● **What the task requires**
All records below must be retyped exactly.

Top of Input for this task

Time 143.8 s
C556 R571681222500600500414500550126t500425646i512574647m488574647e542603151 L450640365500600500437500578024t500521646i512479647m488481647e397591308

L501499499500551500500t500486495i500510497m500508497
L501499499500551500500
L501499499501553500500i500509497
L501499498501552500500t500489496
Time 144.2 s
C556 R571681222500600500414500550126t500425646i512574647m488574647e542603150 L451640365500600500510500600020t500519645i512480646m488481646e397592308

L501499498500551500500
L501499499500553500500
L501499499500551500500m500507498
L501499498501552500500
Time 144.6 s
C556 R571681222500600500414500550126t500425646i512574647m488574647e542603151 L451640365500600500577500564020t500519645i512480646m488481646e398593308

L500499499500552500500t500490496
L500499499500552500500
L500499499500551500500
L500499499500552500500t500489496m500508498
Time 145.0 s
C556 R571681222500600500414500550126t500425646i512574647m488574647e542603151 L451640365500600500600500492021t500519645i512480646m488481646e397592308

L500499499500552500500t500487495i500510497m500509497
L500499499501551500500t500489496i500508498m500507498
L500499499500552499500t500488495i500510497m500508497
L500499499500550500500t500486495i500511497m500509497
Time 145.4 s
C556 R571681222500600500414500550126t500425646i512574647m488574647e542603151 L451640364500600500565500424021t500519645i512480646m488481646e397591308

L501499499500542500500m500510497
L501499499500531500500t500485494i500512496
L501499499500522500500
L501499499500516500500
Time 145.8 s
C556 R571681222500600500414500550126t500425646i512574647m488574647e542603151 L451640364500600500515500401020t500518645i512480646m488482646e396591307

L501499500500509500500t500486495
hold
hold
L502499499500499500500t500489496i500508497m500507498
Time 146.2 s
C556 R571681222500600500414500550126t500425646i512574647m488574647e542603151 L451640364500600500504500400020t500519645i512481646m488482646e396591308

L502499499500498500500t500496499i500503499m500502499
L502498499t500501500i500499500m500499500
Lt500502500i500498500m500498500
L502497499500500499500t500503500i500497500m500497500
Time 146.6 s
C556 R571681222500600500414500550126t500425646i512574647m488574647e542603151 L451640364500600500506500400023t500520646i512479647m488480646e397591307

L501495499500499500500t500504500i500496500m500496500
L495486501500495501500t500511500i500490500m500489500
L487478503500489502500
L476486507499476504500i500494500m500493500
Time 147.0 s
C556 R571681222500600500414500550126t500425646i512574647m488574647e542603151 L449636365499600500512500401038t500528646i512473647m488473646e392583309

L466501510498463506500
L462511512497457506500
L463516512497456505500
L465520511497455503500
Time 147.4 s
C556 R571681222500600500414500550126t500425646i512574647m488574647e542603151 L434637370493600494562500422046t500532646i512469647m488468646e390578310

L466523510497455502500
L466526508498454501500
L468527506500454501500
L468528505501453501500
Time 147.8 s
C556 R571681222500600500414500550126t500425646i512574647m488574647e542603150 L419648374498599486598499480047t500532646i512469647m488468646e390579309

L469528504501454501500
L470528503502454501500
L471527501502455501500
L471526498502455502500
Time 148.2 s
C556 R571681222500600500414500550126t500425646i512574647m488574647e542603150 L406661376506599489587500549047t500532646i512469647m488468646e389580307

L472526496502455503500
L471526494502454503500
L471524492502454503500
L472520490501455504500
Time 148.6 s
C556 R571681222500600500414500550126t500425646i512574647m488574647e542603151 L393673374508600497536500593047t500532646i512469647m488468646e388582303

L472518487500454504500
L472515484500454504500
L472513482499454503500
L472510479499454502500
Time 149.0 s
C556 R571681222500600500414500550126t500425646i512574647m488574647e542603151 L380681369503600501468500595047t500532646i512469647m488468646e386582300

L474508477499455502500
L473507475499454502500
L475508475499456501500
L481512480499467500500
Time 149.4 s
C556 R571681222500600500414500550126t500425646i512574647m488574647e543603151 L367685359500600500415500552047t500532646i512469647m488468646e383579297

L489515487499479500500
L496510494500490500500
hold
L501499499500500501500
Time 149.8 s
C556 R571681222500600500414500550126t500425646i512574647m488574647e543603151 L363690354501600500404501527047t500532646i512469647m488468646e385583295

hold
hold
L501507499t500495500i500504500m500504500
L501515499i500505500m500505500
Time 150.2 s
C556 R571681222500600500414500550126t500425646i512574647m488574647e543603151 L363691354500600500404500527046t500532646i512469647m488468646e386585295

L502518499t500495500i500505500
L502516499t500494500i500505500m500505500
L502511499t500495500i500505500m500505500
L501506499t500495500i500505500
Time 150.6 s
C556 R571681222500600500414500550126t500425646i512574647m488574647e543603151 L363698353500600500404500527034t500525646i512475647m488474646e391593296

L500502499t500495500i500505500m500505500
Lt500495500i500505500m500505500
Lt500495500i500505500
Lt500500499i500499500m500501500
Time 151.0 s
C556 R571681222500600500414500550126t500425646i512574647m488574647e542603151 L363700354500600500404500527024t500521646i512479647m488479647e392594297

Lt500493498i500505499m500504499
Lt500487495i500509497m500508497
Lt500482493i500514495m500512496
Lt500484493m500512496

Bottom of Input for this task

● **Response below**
Time 143.8 s
C556 R571681222500600500414500550126t500425646i512574647m488574647e542603151 L450640365500600500437500578024t500521646i512479647m488481647e397591308

L501499499500551500500t500486495i500510497m500508497
L501499499500551500500
L501499499501553500500i500509497
L501499498501552500500t500489496
Time 144.2 s
C556 R571681222500600500414500550126t500425646i512574647m488574647e542603150 L451640365500600500510500600020t500519645i512480646m488481646e397592308

L501499498500551500500
L501499499500553500500
L501499499500551500500m500507498
L501499498501552500500
Time 144.6 s
C556 R571681222500600500414500550126t500425646i512574647m488574647e542603151 L451640365500600500577500564020t500519645i512480646m488481646e398593308

L500499499500552500500t500490496
L500499499500552500500
L500499499500551500500
L500499499500552500500t500489496m500508498
Time 145.0 s
C556 R571681222500600500414500550126t500425646i512574647m488574647e542603151 L451640365500600500600500492021t500519645i512480646m488481646e397592308

L500499499500552500500t500487495i500510497m500509497
L500499499501551500500t500489496i500508498m500507498
L500499499500552499500t500488495i500510497m500508497
L500499499500550500500t500486495i500511497m500509497
Time 145.4 s
C556 R571681222500600500414500550126t500425646i512574647m488574647e542603151 L451640364500600500565500424021t500519645i512480646m488481646e397591308

L501499499500542500500m500510497
L501499499500531500500t500485494i500512496
L501499499500522500500
L501499499500516500500
Time 145.8 s
C556 R571681222500600500414500550126t500425646i512574647m488574647e542603151 L451640364500600500515500401020t500518645i512480646m488482646e396591307

L501499500500509500500t500486495
hold
hold
L502499499500499500500t500489496i500508497m500507498
Time 146.2 s
C556 R571681222500600500414500550126t500425646i512574647m488574647e542603151 L451640364500600500504500400020t500519645i512481646m488482646e396591308

L502499499500498500500t500496499i500503499m500502499
L502498499t500501500i500499500m500499500
Lt500502500i500498500m500498500
L502497499500500499500t500503500i500497500m500497500
Time 146.6 s
C556 R571681222500600500414500550126t500425646i512574647m488574647e542603151 L451640364500600500506500400023t500520646i512479647m488480646e397591307

L501495499500499500500t500504500i500496500m500496500
L495486501500495501500t500511500i500490500m500489500
L487478503500489502500
L476486507499476504500i500494500m500493500
Time 147.0 s
C556 R571681222500600500414500550126t500425646i512574647m488574647e542603151 L449636365499600500512500401038t500528646i512473647m488473646e392583309

L466501510498463506500
L462511512497457506500
L463516512497456505500
L465520511497455503500
Time 147.4 s
C556 R571681222500600500414500550126t500425646i512574647m488574647e542603151 L434637370493600494562500422046t500532646i512469647m488468646e390578310

L466523510497455502500
L466526508498454501500
L468527506500454501500
L468528505501453501500
Time 147.8 s
C556 R571681222500600500414500550126t500425646i512574647m488574647e542603150 L419648374498599486598499480047t500532646i512469647m488468646e390579309

L469528504501454501500
L470528503502454501500
L471527501502455501500
L471526498502455502500
Time 148.2 s
C556 R571681222500600500414500550126t500425646i512574647m488574647e542603150 L406661376506599489587500549047t500532646i512469647m488468646e389580307

L472526496502455503500
L471526494502454503500
L471524492502454503500
L472520490501455504500
Time 148.6 s
C556 R571681222500600500414500550126t500425646i512574647m488574647e542603151 L393673374508600497536500593047t500532646i512469647m488468646e388582303

L472518487500454504500
L472515484500454504500
L472513482499454503500
L472510479499454502500
Time 149.0 s
C556 R571681222500600500414500550126t500425646i512574647m488574647e542603151 L380681369503600501468500595047t500532646i512469647m488468646e386582300

L474508477499455502500
L473507475499454502500
L475508475499456501500
L481512480499467500500
Time 149.4 s
C556 R571681222500600500414500550126t500425646i512574647m488574647e543603151 L367685359500600500415500552047t500532646i512469647m488468646e383579297

L489515487499479500500
L496510494500490500500
hold
L501499499500500501500
Time 149.8 s
C556 R571681222500600500414500550126t500425646i512574647m488574647e543603151 L363690354501600500404501527047t500532646i512469647m488468646e385583295

hold
hold
L501507499t500495500i500504500m500504500
L501515499i500505500m500505500
Time 150.2 s
C556 R571681222500600500414500550126t500425646i512574647m488574647e543603151 L363691354500600500404500527046t500532646i512469647m488468646e386585295

L502518499t500495500i500505500
L502516499t500494500i500505500m500505500
L502511499t500495500i500505500m500505500
L501506499t500495500i500505500
Time 150.6 s
C556 R571681222500600500414500550126t500425646i512574647m488574647e543603151 L363698353500600500404500527034t500525646i512475647m488474646e391593296

L500502499t500495500i500505500m500505500
Lt500495500i500505500m500505500
Lt500495500i500505500
Lt500500499i500499500m500501500
Time 151.0 s
C556 R571681222500600500414500550126t500425646i512574647m488574647e542603151 L363700354500600500404500527024t500521646i512479647m488479647e392594297

Lt500493498i500505499m500504499
Lt500487495i500509497m500508497
Lt500482493i500514495m500512496
Lt500484493m500512496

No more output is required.